Urticaria & Angioedema CS-OSPE
Case: Urticaria (hives)
- What is the diagnosis/most likely diagnosis?
- Urticaria
- Acute Urticaria (In cases like seafood allergy or duration less than 6 weeks)
- Chronic Urticaria (If history specifies duration ≥ 6 weeks)
- Angioedema (If swelling in soft tissue like lip is primary feature)
Description & Primary Lesion:
- What is the primary lesion, and how would you describe it? The primary lesion seen is Wheals, which are sudden-onset, raised, red, and swollen patches on the skin. They are typically itchy, and may also be painful or burning. They are described as erythematous plaque, irregular, well demarcated, raised. The lesions are transient, appearing over the course of minutes, enlarging, and then resolving within hours (wheals rarely last beyond 12 hours), with some areas resolving while new ones appear. Wheals are often surrounded by a red halo or flare (area of erythema).
Classifications:
- What are the general classifications of this disease?

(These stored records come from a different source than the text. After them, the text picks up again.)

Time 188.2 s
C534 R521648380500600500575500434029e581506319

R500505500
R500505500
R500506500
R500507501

- Acute Urticaria: Defined by the presence of wheals for less than 6 weeks.
- Chronic Urticaria: Defined by the presence of wheals for 6 weeks or longer.
- Physical Urticaria: A subtype of chronic urticaria where wheals are triggered by specific physical stimuli.
Pathophysiology:
- Complete the sentence about the pathophysiology / Regarding the pathophysiology underlying this disease, fill the gaps: The pathophysiology often involves mast cells, which, when sensitized by IgE, degranulate upon allergen exposure. This mast cell activation leads to the release of histamine (H1), which is the primary mediator of the urticarial reaction. This histamine release by stimulated mast cell causes edema and itching, and can also lead to vasoconstriction and arterodilation. In some cases, the exact pharmacologic mechanism may be unknown.
Differential Diagnoses:
- Angioedema
- Bullous pemphigoid
- Drug eruption
- Erythema multiforme
Confirmatory Tests/Investigations:
- What investigation can be used to confirm diagnosis?

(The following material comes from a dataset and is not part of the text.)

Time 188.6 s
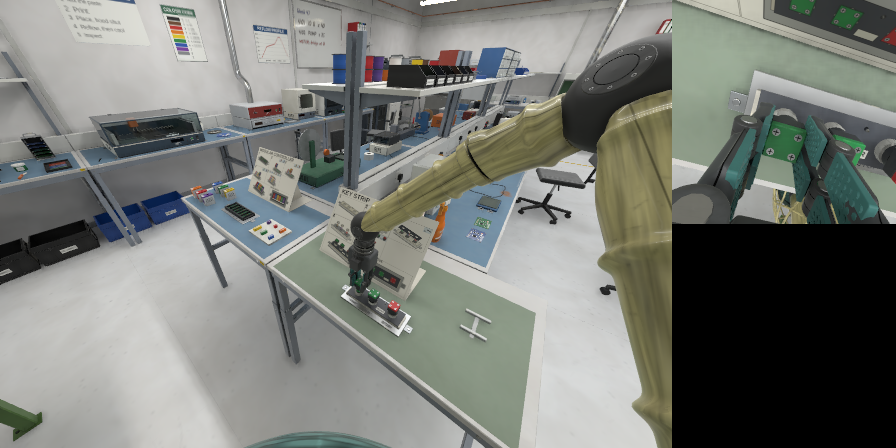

- Skin Prick test (especially for Acute Urticaria and to identify potential triggers)
- Dermatographism (for Physical Urticaria)

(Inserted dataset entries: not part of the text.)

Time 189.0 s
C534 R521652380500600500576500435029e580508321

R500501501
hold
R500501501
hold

- Allergic test (general term)
- Autologous Serum skin test (for some Chronic Urticaria subtypes)
- Laboratory tests (to identify potential triggers or rule out systemic causes)
Management & Treatment:
- Outline the management / The treatment for this case:
- General Approach:
- Obtain a full history and perform a thorough examination.
- Provide education to the patient about the condition.
- Consider allergy testing (e.g., Skin prick testing and Laboratory tests) in specific patients to identify potential triggers.
- First-line Treatment:
- Oral antihistamines (H1 antihistamines).
- Examples include first-generation H1 antihistamines like Hydroxyzine and second-generation H1 antihistamines like Loratadine. (Second-generation antihistamines are often preferred, especially if the patient is a worker, due to less sedation).
- Oral antihistamines (H1 antihistamines).
- Additional Treatment:
- Topical corticosteroids (if needed).
- Biopsy is only considered in specific situations.
When should a biopsy be considered? / Three situations that skin biopsy should be taken:
- If individual lesions persist beyond 48 hours.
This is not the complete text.